Andrew Clark, brewmaster and one of the three founders of Boochcraft, Chula Vista, Calif., boosts the alcohol content with brewing yeast. He then flavors the fermentations with cold-pressed fruit and vegetable juices, along with some herbs and even chili peppers.
It is not as easy as it sounds, as there are many microorganisms competing to ferment the sugar substrates. The final beverage must have the right amount of sweetness — and sugar content, if carbohydrate concentration is a label claim — and hit the target alcohol content during every microbrew cycle.
Unlike kefir and kombucha, drinking vinegar is not a live and active beverage; however, its acidity is recognized as exerting digestive health benefits. The consumption of vinegar as a medicinal and cosmetic elixir can be traced back thousands of years to the Greeks and Romans. Apple cider vinegar is the most well-known, likely because of its palatable flavor profile, as compared to other vinegars. However, as today’s health- and wellness-seeking consumer embraces better-for-you beverages, other fruit vinegars are being explored, often in combination with other ingredients.
Vinegar is a product of ethanol alcohol fermentation. Bacteria break down the ethanol, producing acetic acid, which gives vinegar its tangy taste. Vinegar may be made from distilled grain alcohol, wine, champagne, beer and cider, or from fruit juice that first gets fermented into alcohol and then taken a step further and converted to acetic acid.
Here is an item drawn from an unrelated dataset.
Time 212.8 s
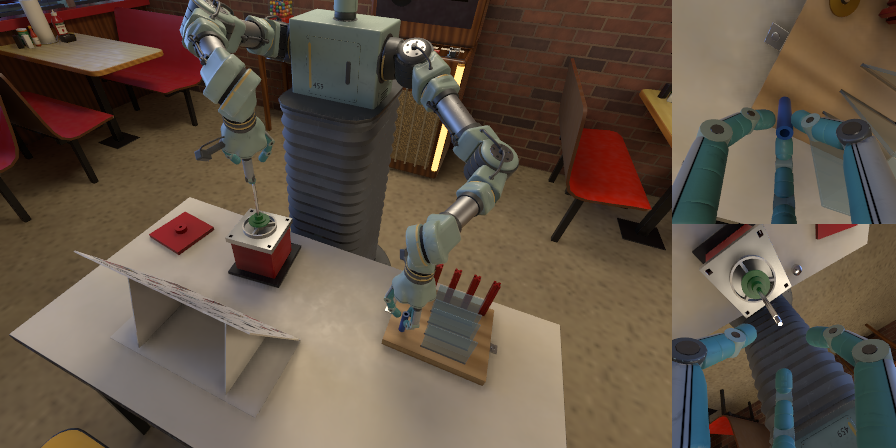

Drinking vinegars, also known as shrubs, are vinegars combined with a sweetener. The resulting syrup may be blended with water — carbonated or still — as well as juice or even spirits. Some beverage manufacturers are doing the blending and bottling product as a ready-to-drink drinking vinegar.
In the adult beverage sector, mixologists are getting creative with drinking vinegars. The trend started a few years ago when there was a shortage of limes, as vinegar provides similar acidity. Mixologists learned vinegars also contribute their own unique flavor profiles, allowing for the development of signature cocktails.
Detroit-based McClary Bros. markets a line of concentrated drinking vinegars in eight varieties, with Michigan apple pie the most popular. Other flavors include beet and carrot, cranberry, fig leaf, lemon and ginger, pineapple and fennel seed, Saskatoon berry and strawberry. The company markets the vinegars as both a healthy mixer for sodas and cocktails, as well as a culinary tool, offering recipes for everything from dressings to marinades to sauces.
Pok Som is a full-strength drinking vinegar, which is a sweet and tart fruit and vinegar-based concentrate manufactured by Pok Pok Som, Portland, Ore. Som Soda is the ready-to-drink version. The drinking vinegar sodas contain no more than seven natural ingredients, which vary by flavor. The ingredients are vinegar, cane sugar, water, citric acid, sea salt and fresh produce. They are sweet and tart and not too heavy on the vinegar, as the beverages are made using the same one-part drinking vinegar to four-parts water mixer formula recommended for the concentrated vinegar.